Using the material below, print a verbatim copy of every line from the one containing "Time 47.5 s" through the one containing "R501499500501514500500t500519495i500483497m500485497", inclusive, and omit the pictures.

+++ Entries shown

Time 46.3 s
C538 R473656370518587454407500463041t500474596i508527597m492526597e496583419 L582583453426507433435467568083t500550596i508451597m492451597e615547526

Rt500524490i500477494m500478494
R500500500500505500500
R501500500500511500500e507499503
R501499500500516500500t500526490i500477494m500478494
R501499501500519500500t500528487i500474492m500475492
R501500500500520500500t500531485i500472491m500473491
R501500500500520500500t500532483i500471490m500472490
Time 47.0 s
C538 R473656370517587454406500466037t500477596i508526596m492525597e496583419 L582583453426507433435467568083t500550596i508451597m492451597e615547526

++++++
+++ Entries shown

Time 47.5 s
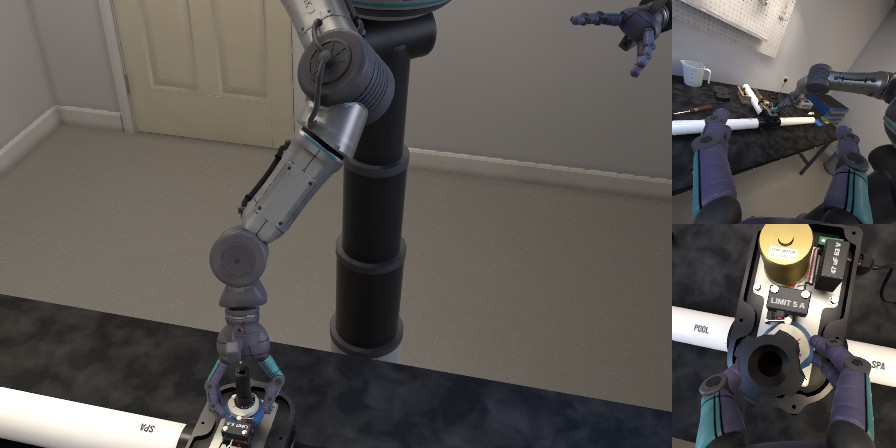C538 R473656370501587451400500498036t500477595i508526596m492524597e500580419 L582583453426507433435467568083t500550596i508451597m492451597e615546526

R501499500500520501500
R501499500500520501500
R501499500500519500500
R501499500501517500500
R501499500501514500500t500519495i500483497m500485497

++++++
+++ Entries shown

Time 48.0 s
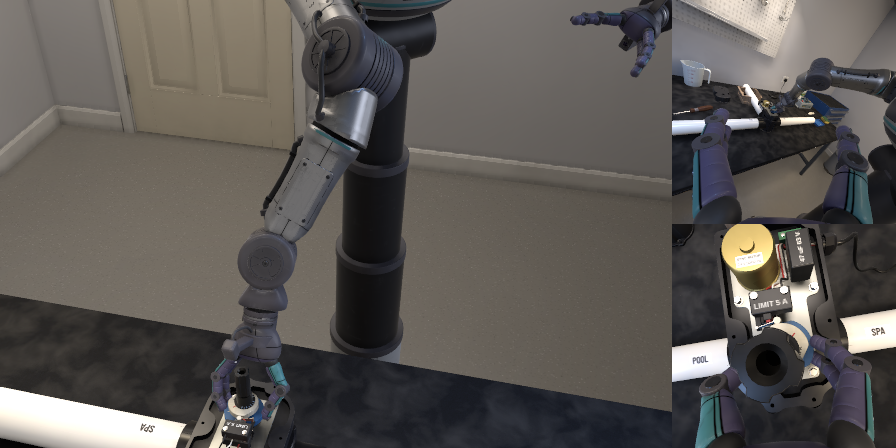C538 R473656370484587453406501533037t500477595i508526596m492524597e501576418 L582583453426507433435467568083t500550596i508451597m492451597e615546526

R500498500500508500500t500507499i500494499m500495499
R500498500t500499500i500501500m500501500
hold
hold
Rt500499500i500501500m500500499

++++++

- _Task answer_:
Time 47.5 s
C538 R473656370501587451400500498036t500477595i508526596m492524597e500580419 L582583453426507433435467568083t500550596i508451597m492451597e615546526

R501499500500520501500
R501499500500520501500
R501499500500519500500
R501499500501517500500
R501499500501514500500t500519495i500483497m500485497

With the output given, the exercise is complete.